Ce que tout père devrait savoir au sujet de l’allaitement…
Lait spécifique à notre espèce. Tout comme la mère est capable de nourrir son bébé pendant neuf mois dans l’utérus, elle est capable de nourrir complètement son nouveau-né pendant au moins neuf mois après sa naissance. Chaque espèce de mammifère fabrique en effet un type unique de lait qui est spécialement adapté pour aider les petits de cette espèce à survivre et à développer leur potentiel au maximum. Le lait, comme le sang, a été perfectionné par la nature pour que chaque espèce puisse se développer dans son environnement particulier. Par exemple, les phoques et autres mammifères des eaux froides produisent un lait riche en matières grasses parce qu’ils ont besoin de maintenir un taux élevé de graisse corporelle pour survivre dans leur environnement froid. Le lait des vaches et des autres animaux des prairies est riche en minéraux et en protéines, ce qui favorise la croissance rapide des os et des muscles nécessaires à leur mobilité et à leur survie dans les plaines. Les veaux sont donc debout et courent déjà quelques heures à peine après leur naissance. Quant au lait humain, il contient des protéines particulières qui favorisent la croissance du cerveau, qui est l’organe de survie de notre espèce. Les scientifiques commencent tout juste à découvrir toutes les substances spéciales du lait humain, qui sont exactement adaptées au développement des petits de notre espèce.

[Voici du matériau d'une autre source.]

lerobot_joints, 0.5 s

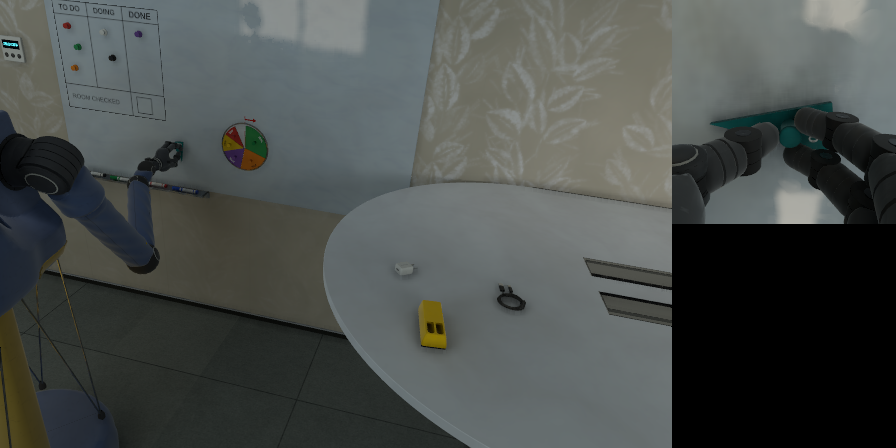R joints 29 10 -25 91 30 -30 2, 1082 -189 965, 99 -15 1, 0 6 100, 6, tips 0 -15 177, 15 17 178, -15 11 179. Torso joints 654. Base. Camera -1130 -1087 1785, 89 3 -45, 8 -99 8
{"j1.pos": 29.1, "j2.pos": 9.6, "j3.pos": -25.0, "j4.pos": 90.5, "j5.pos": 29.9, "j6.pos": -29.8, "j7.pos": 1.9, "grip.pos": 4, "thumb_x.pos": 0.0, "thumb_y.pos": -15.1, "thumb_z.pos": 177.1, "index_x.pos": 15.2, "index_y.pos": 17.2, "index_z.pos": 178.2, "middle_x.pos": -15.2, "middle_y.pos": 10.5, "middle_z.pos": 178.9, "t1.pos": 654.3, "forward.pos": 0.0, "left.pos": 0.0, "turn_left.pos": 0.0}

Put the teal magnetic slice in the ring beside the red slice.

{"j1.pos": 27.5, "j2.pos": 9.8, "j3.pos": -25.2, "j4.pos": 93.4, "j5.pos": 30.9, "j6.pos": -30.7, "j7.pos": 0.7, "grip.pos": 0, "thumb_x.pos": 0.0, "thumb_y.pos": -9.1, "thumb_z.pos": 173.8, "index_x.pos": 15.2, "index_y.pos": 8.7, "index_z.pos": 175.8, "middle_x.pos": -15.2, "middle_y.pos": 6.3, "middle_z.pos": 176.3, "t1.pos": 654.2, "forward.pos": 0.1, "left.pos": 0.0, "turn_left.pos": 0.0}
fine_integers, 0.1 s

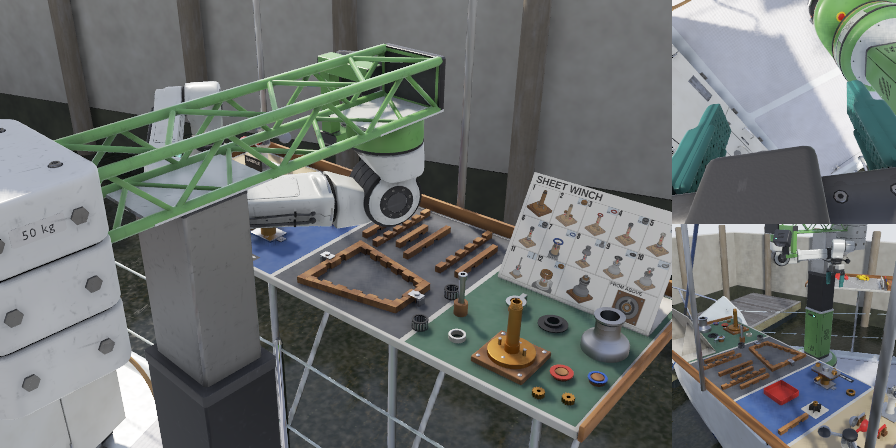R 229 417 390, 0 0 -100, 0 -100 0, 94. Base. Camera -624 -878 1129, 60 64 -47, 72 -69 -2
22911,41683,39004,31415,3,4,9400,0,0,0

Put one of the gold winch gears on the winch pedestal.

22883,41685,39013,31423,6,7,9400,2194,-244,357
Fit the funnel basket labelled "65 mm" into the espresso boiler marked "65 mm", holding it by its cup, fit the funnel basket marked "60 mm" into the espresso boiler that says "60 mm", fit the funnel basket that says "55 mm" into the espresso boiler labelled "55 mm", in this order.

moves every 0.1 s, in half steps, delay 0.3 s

La composition du lait nous donne un indice de l’organisation des tétées des petits d’une espèce donnée. Chez quelques espèces d’animaux, la mère s’éloigne de ses petits pendant des périodes prolongées, pour chasser une proie ou pour se nourrir d’une façon ou d’une autre. Le lait de ces espèces est doté d’un taux élevé de gras, de calories et de protéines de façon à ce que les petits puissent espacer leurs tétées de plusieurs heures; le lait «soutient» l’animal plus longtemps parce qu’il prend plus de temps à être digéré. Les espèces de ce type sont connues sous le nom d’espèces à contact intermittent. Le lait humain, quant à lui, renferme un taux relativement faible de gras et de protéines, ce qui est une indication que les bébés humains ont naturellement besoin de tétées fréquentes tout au long de la journée. Pour cette raison, on classe les humains (ainsi que les autres primates) parmi les espèces à contact continu. Donc, s’il vous semble que votre bébé désire téter tout le temps et qu’il vous semble que votre conjointe désire constamment tenir le bébé dans ses bras, dites-vous bien qu’ils agissent tout simplement selon le plan prévu par la nature pour assurer la survie de l’espèce.

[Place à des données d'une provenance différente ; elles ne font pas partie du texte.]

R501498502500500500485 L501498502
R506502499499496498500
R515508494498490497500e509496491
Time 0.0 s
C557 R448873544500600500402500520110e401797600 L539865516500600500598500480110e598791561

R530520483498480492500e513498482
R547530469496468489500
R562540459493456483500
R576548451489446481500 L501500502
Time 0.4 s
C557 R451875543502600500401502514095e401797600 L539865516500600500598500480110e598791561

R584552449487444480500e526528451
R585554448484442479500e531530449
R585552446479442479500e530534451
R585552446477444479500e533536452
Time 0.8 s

Les avantages de l’allaitement
L’allaitement rassure le bébé. L’allaitement maternel adoucit la transition de la vie prénatale à la vie postnatale. Quand il vient tout juste de vivre la tension et le traumatisme de la naissance, le bébé mis au sein de sa mère ne sent pas la séparation d’avec l’utérus, l’endroit où il s’est développé. Il entend les battements de cœur familiers, la respiration familière, la voix familière; il sent la chaleur et le contact enveloppant du corps de sa mère; sa bouche trouve un endroit où téter, ce qui aide à faire disparaître la tension. Le visage de sa mère est tout près, à une distance de 20 à 30 centimètres (la distance à laquelle les nouveau-nés voient le mieux); ainsi, ses yeux se perdent dans ceux de sa mère en même temps qu’il boit son premier lait. Bébé est en sécurité, il se sent chez lui, tout va bien.

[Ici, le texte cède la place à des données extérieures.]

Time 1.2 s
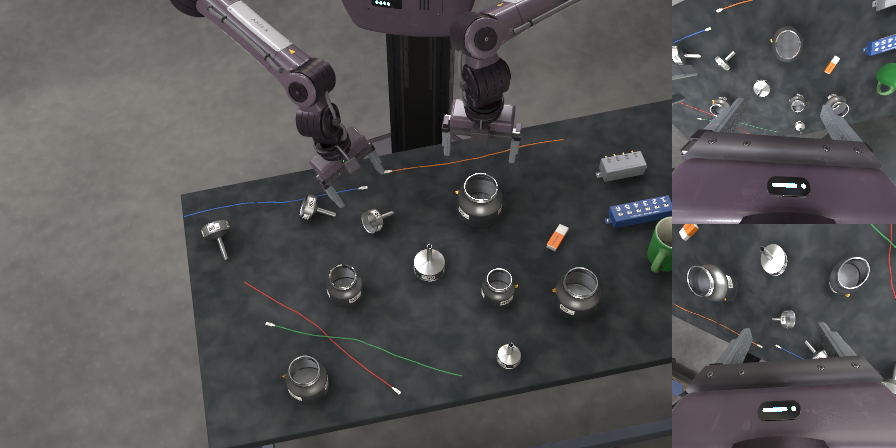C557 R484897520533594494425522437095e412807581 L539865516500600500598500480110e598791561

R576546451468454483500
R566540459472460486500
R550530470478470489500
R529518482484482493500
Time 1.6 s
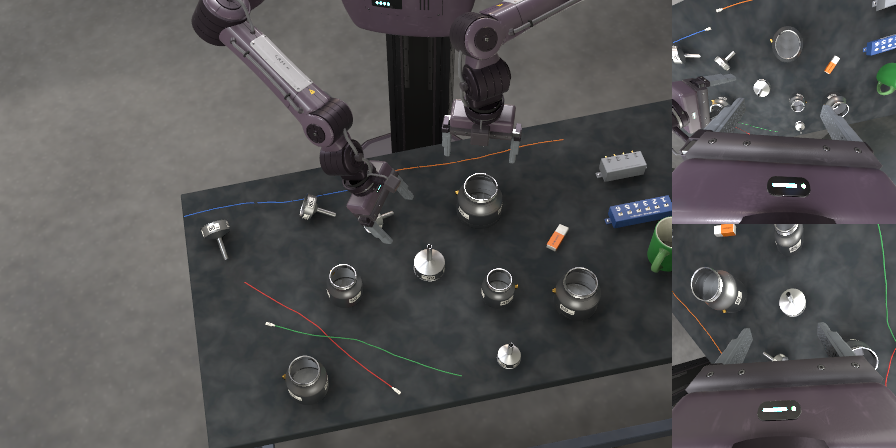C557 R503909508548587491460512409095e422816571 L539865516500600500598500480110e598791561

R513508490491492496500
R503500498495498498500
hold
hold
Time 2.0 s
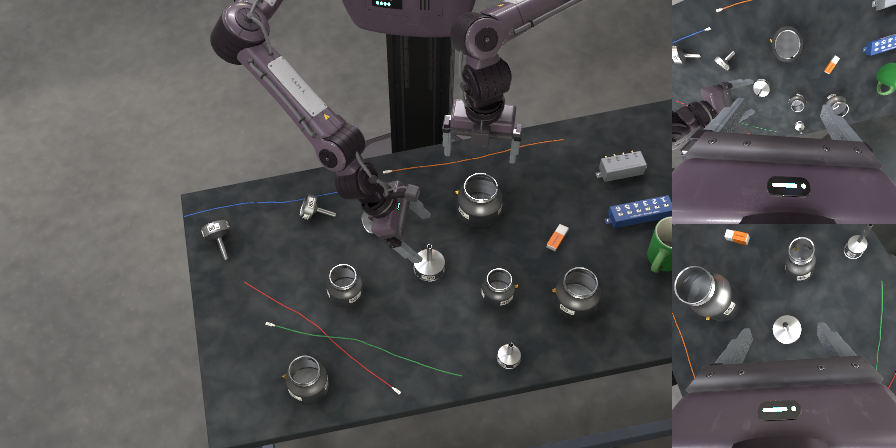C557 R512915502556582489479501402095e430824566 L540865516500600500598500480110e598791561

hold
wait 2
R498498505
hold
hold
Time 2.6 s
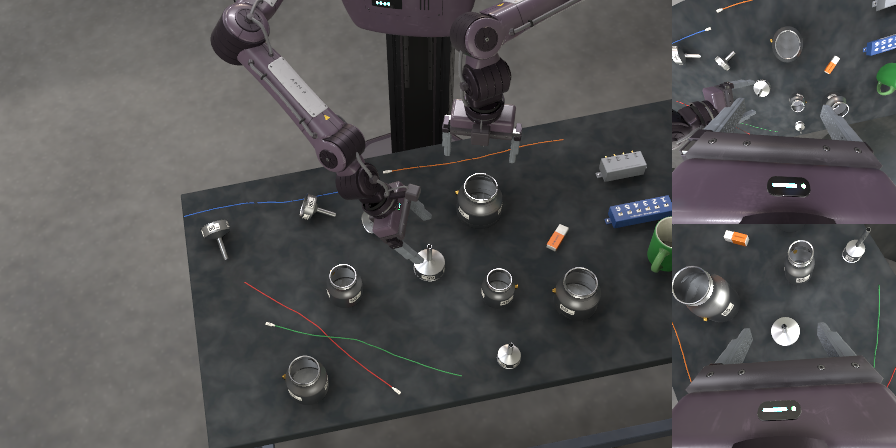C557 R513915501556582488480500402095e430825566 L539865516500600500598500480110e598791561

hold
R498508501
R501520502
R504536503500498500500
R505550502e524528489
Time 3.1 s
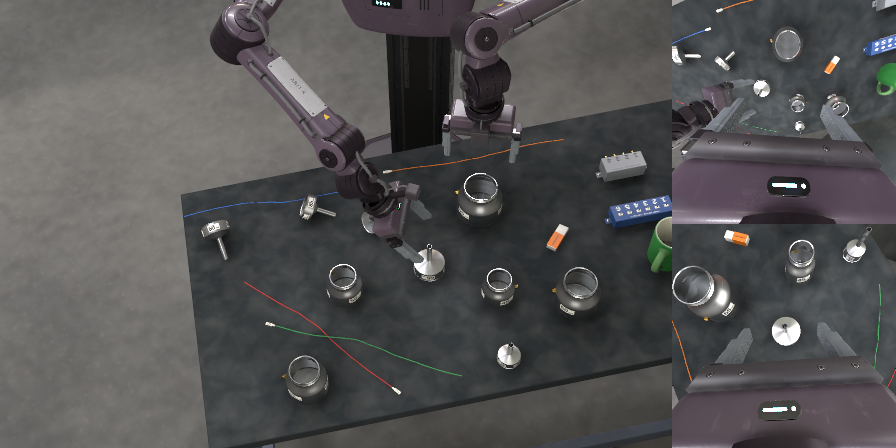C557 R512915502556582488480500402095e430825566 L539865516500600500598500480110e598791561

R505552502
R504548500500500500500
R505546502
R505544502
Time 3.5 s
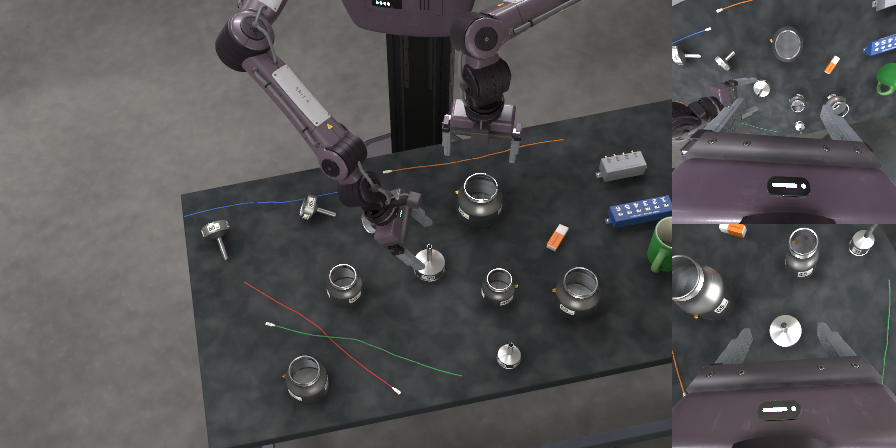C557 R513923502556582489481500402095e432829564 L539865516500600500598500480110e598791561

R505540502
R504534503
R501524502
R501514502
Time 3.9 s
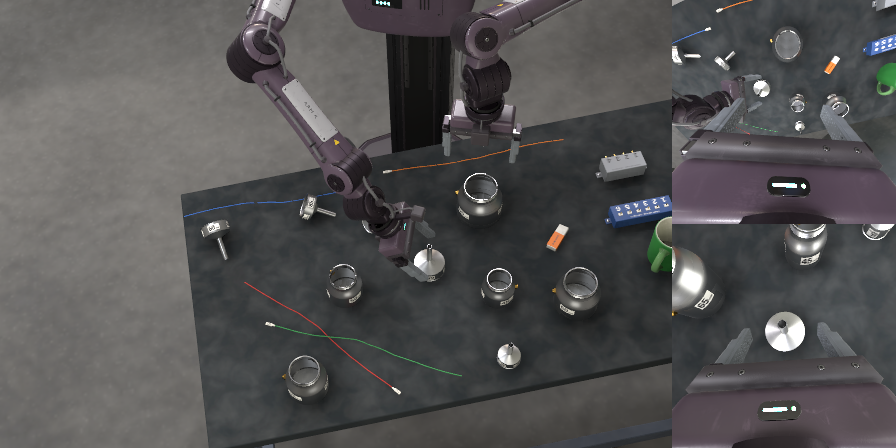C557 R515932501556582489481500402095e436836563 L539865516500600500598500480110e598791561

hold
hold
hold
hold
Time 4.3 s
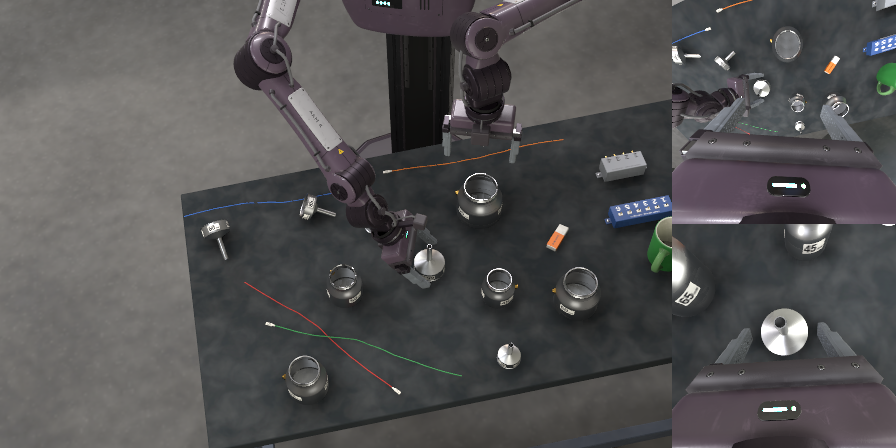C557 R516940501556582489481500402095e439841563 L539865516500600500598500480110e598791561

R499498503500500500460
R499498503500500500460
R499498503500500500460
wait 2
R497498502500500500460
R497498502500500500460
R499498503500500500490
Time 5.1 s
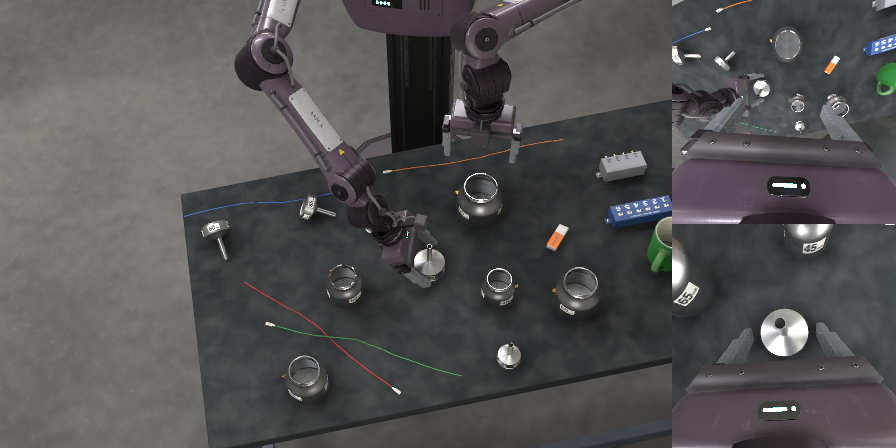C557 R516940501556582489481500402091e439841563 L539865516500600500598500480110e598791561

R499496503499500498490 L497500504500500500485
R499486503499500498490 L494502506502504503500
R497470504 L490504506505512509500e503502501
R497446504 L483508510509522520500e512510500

Le lait humain détruit les microbes. Le tout premier lait que votre bébé reçoit peu après sa naissance est appelé colostrum; il contient un taux élevé de substances antimicrobiennes appelées immunoglobulines. Votre nouveau-né est particulièrement vulnérable aux microbes et le lait humain contient justement le taux le plus élevé de substances antimicrobiennes à cette période de sa vie où il a le plus besoin de cette protection. Le colostrum peut être considéré comme le premier vaccin de votre bébé car il lui procure directement des anticorps qui combattent les microbes. Le lait humain a parfois été appelé «sang blanc» parce qu’il contient les mêmes cellules vivantes que le sang. Ces cellules blanches produisent à leur tour une protéine spéciale qui tapisse les intestins de votre bébé, empêchant ainsi les microbes nuisibles de passer dans son sang.
Le lait humain se transforme en même temps que le bébé. Les préparations commerciales pour nourrissons ont la même composition jour après jour; elles ne changent pas. Les besoins de votre bébé, au contraire, changent constamment et le lait humain se transforme pour combler ces besoins. Par exemple, c’est le gras qui fournit la plus grande partie des calories du lait humain et c’est aussi l’élément nutritif le plus soutenant. Quand votre bébé a faim, il tète de telle façon qu’il reçoit le lait de fin de tétée, un lait plus riche, plus élevé en calories. Si votre bébé a seulement soif ou qu’il ne désire qu’une petite collation, il tétera de manière à ne recevoir que le lait de début de tétée, un lait plus clair, plus aqueux. Le lait humain est généralement plus riche en gras le matin, quand la plupart des bébés sont plus affamés. Le contenu en gras du lait humain décroît quand le bébé vieillit et qu’il a besoin de moins de calories par kilo.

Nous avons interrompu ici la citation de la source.